Diego Rivera, Proyecto para 
el tablero México folklórico 
y turístico, del políptico Carnaval
de la vida mexicana (Carnaval
de Huejotzingo), para el Hotel
Reforma, 1936, sanguina sobre
papel, 60.5 x 46 cm
Col. Lance Aaron y Familia
Además de la incongruencia desmedida de incorporar a Roosevelt en el lugar que le correspondería justamente a Stalin, Rivera se declara por entero participante de la época donde la pintura requiere de interpretaciones literarias y políticas que la "modifiquen" y le den el sentido último. Pero de 1953, cuando Tamayo concluye el último mural de Bellas Artes, al día de hoy, se ha impuesto la exigencia de analizar a la pintura desde la pintura misma y, también, por razones de la prisa contemporánea y del auge de lo visual, el espectador apresa las formas y deja de lado las interpretaciones o, en cualquier caso, nunca las vuelve la óptica privilegiada. El desciframiento de los paisajes simbólicos va detrás de los símbolos, y el espectador de hoy que nada sabe o pronto se olvida de quién es, en el mural de Rivera Carnaval de la vida mexicana, Agustín Lorenzo, que peleó contra los franceses e intentó alguna vez secuestrar a la emperatriz Carlota, sí toma en cuenta la figura francamente cinematográfica que se lanza contra los suavos machete en mano. Y la eficacia inmensa de los murales de Rivera tiene hoy que ver con la creación de imágenes que el espectador ubica como prefiera en su naipe mental.

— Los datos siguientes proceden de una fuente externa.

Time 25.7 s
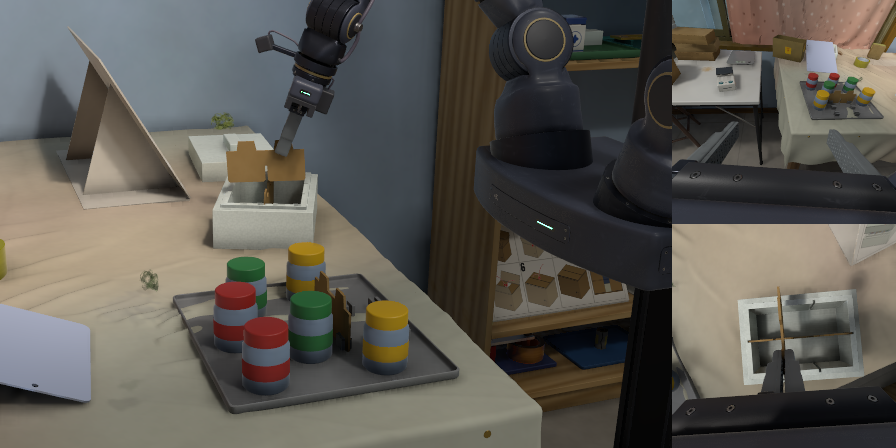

Dije que este no era exactamente el caso de las obras de Orozco y Tamayo, ni tampoco por otras razones, de Siqueiros. La simbología de la Gran Prostituta de Babilonia o de "la Chata", su equivalente en Katharsis, se ajustan a la belleza de lo horrendo, no a la combustión de los símbolos, y de Tamayo se disfruta su poderío visual inagotable. Pero en todos los casos, lo que expresamente quisieran decir los pintores ya no se filtra, oscurecido por lo que nos deslumbra. Y sólo Siqueiros, al insistir en el Tormento de Cuauhtémoc, refrenda en los espectadores mexicanos la necesidad de optar entre una y otra parte componente de la nacionalidad, lo que en la mayoría de los casos favorece al emperador azteca, no por querellas del anacronismo, sino por levantar con encuestas positivas de una sola persona la visión de los vencidos. 

La lectura de los murales de Bellas Artes ha ido cambiado; su gran aportación estética se acrecienta.